Donald Trump on Monday signed two executive orders aimed at eliminating cashless bail for people accused of crimes in Washington DC and other jurisdictions, an escalation in his efforts to take control of law enforcement in the capital city and beyond.

The executive orders direct Washington and other localities to end their cashless bail programs, which allow people charged with crimes to leave jail while they await trial without paying what can be large sums of money. The order says that the federal government will reconsider funding decisions, services or approvals if Washington does not comply.

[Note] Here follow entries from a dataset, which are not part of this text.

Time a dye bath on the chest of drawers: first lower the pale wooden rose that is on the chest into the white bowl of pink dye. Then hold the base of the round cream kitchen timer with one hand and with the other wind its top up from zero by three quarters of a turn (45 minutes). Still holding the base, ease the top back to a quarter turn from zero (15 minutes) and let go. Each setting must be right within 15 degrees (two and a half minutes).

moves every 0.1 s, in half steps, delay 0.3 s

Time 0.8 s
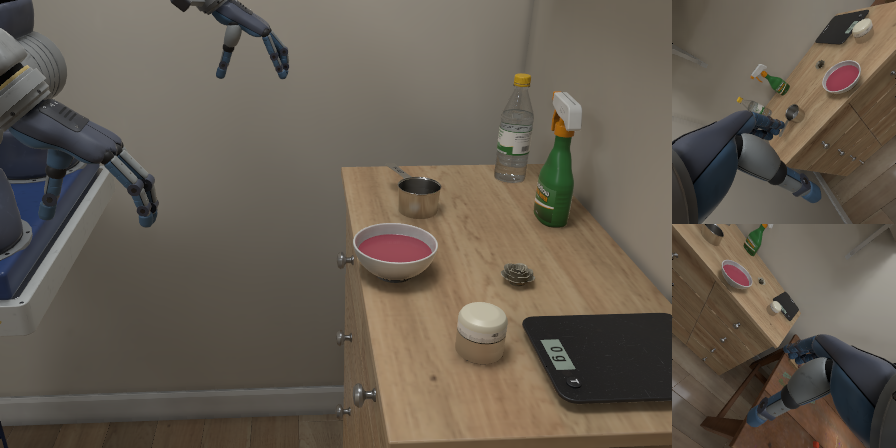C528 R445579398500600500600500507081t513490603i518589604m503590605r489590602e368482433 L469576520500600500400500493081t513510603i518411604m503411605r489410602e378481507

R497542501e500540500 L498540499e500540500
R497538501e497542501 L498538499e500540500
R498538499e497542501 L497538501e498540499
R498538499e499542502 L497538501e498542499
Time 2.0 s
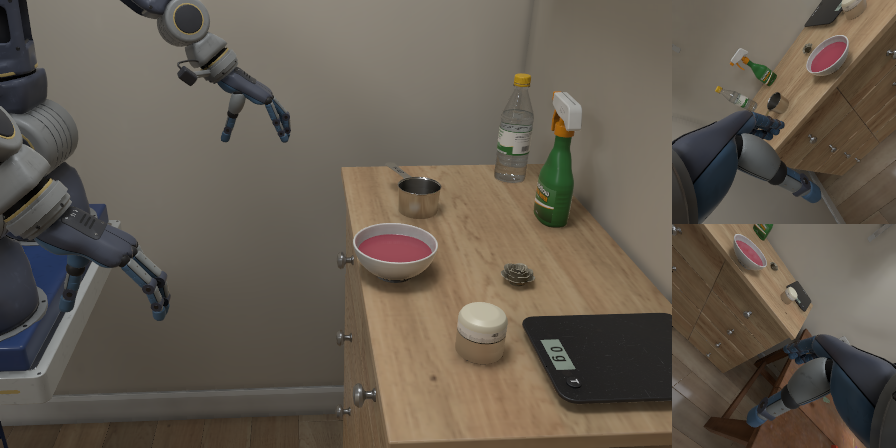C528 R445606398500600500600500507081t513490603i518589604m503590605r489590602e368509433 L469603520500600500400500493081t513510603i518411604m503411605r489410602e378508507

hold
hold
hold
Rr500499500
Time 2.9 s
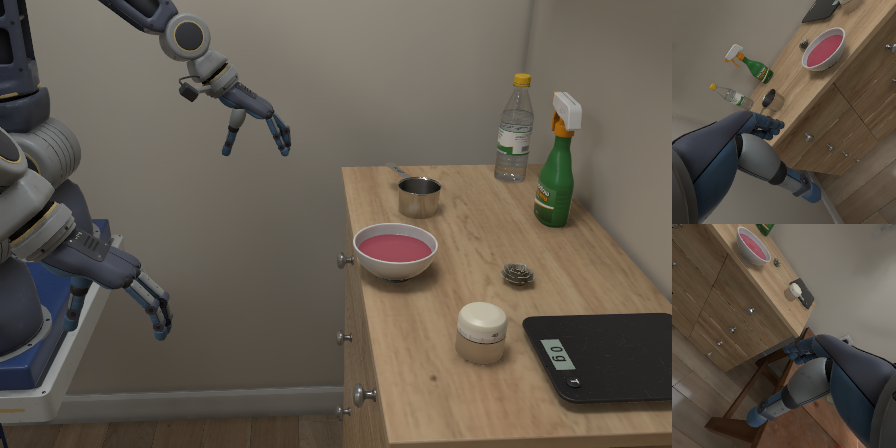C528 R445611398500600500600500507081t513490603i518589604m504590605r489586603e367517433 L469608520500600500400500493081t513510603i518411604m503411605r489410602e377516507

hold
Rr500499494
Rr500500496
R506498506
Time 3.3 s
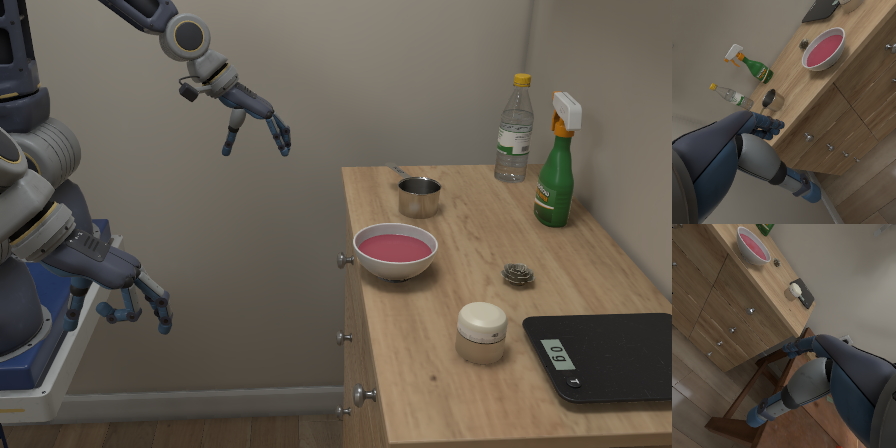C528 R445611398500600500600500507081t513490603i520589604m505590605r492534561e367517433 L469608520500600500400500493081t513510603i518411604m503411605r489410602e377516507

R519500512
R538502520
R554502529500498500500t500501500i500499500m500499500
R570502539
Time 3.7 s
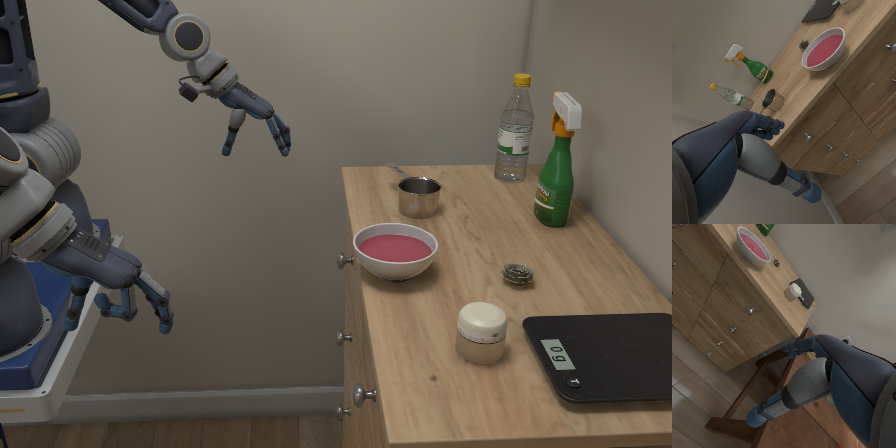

One order also instructs the attorney general, Pam Bondi, to identify jurisdictions across the US that have cashless bail policies and revokes federal funds and grants that go to those jurisdictions, according to the White House.

“They kill people and they get out,” Trump said about cashless bail in the Oval Office when he announced the order. “We’re ending it, but we’re starting by ending it in DC, and that we have the right to do through federalization,” he added.

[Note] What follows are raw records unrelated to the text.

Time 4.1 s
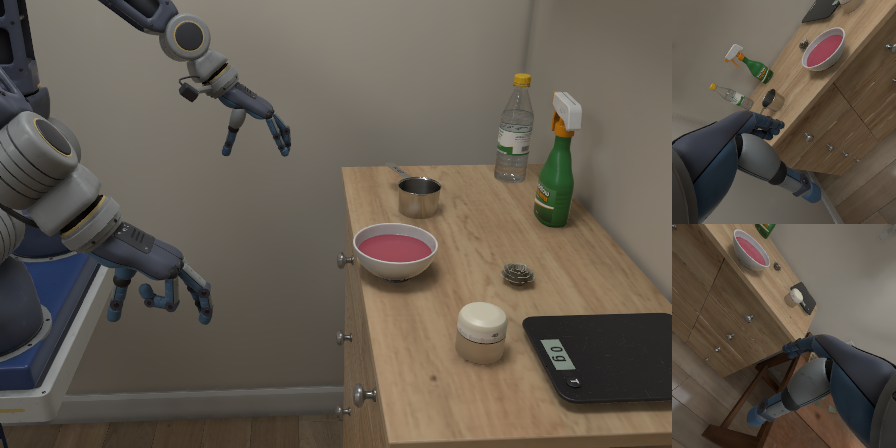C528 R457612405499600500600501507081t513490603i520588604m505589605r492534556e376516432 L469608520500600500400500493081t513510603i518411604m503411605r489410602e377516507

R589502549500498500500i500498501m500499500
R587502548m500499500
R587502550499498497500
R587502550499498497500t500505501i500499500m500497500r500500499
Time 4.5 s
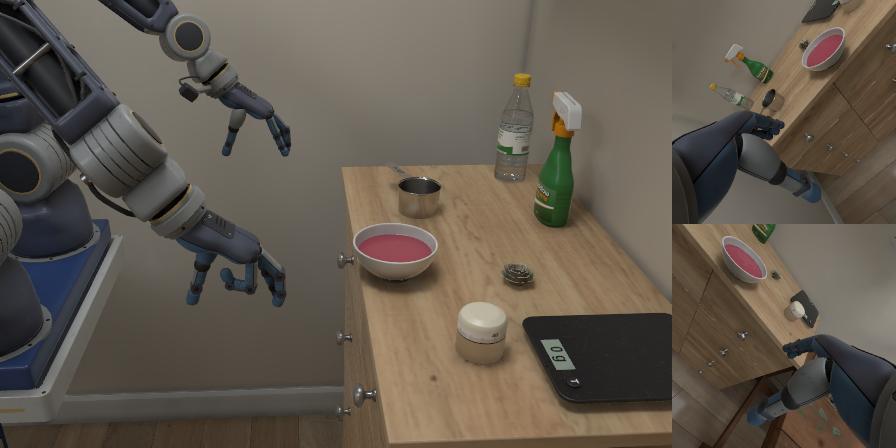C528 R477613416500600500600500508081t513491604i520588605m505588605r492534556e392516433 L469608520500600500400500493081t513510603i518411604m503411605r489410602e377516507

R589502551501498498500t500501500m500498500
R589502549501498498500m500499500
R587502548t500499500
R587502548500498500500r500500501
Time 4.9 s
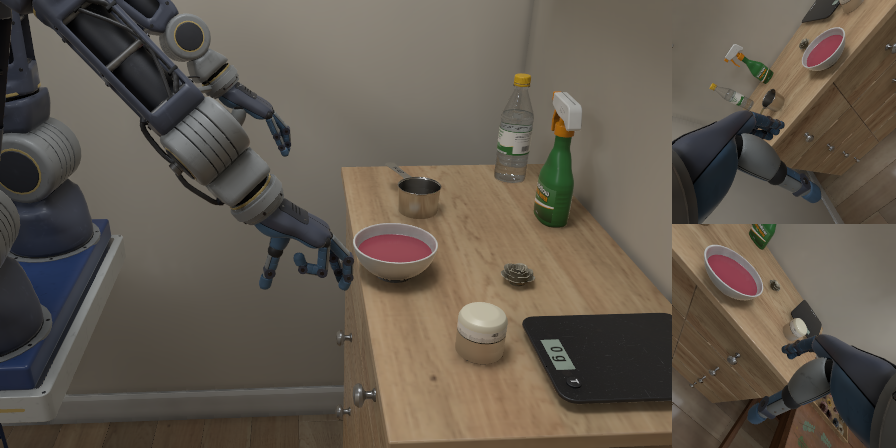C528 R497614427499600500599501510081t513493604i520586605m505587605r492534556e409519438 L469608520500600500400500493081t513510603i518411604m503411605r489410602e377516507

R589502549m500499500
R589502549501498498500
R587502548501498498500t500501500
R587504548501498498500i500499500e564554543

Data shows that crime does not increase by any significant margin in places that have implemented cashless bail programs, as Washington did in 1992, and people released from prison without posting bond are extremely unlikely to commit violent crime. Nevertheless, Trump has taken aim at the policy and claimed it has contributed to the city’s violent crime rate, which last year hit a 30 year low.

Washington was one of the first jurisdictions to enact cashless bail, starting a trend of cities and states moving to a system that doesn’t lock people up for their inability to pay. In 2023, Illinois became the first state to enact cashless bail.

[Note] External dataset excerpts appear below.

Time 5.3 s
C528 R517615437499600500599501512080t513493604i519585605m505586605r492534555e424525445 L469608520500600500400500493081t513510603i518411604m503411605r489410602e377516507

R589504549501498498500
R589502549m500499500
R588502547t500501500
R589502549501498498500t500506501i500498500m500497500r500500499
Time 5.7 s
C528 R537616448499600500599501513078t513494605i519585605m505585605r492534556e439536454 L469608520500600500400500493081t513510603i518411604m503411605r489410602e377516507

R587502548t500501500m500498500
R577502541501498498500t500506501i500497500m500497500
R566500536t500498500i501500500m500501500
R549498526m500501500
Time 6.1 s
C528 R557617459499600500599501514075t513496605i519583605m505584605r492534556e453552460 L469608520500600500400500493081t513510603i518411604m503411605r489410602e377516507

“You don’t even have to go to court sometimes,” Trump claimed falsely about Illinois in the White House Monday.

Trump has also falsely said that under cashless bail policies, “somebody murders somebody and they’re out on no cash bail before the day is out.” In Washington and other places with cashless bail, a judge can make a determination to detail someone pre-trial if they feel that the accused is a danger to the community or a flight risk, as is often the case with those accused of murder.

Jeremy Cherson, the director of communications for the Bail Project said Trump’s executive order would deepen inequities and waste taxpayer dollars. The Bail Project is a national organization that pushes for bail-related policy change and provides free bail assistance to low income people.

“The data is clear that bail reform has not led to increased crime,” he said. “While the president is right that the current system is broken, he is wrong about the solution.”

“What we’re pursuing is a system where safety, not wealth, determines release pretrial, and if you look at a lot of the jurisdictions across the country that have minimized or eliminated the use of cash bail, that’s what their systems do.”